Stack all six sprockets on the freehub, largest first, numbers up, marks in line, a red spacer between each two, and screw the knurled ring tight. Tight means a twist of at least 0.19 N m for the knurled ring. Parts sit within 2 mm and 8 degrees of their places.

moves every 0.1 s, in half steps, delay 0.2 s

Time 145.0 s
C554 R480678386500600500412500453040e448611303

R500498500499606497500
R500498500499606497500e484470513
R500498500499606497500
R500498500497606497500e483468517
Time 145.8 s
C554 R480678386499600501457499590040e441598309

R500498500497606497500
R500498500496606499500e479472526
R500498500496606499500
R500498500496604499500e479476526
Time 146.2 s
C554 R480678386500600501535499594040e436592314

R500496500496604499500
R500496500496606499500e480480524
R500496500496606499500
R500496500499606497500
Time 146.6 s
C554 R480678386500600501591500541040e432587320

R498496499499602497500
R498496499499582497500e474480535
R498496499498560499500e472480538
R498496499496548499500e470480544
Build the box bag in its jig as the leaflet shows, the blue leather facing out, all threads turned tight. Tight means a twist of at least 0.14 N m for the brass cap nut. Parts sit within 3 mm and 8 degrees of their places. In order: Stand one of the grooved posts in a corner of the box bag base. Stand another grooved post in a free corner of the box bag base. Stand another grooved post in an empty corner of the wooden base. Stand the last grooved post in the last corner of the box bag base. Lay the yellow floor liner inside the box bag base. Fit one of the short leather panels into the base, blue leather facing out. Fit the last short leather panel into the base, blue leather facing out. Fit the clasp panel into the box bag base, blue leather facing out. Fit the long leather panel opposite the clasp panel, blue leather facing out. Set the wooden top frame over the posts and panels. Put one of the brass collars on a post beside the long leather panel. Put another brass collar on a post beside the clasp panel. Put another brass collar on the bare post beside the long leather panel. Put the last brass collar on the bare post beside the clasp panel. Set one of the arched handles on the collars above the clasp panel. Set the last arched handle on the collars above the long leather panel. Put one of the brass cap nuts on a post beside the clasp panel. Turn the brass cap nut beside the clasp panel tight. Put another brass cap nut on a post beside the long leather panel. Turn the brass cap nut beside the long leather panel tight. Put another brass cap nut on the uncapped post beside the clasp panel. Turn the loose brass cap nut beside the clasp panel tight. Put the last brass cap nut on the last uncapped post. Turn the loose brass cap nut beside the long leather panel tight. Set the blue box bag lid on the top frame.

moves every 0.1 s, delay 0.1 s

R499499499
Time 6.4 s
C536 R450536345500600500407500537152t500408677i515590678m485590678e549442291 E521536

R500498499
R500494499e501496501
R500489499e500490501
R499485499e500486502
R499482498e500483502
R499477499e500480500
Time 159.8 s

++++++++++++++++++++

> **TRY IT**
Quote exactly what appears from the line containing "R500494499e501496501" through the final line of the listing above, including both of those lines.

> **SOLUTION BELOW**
R500494499e501496501
R500489499e500490501
R499485499e500486502
R499482498e500483502
R499477499e500480500
Time 159.8 s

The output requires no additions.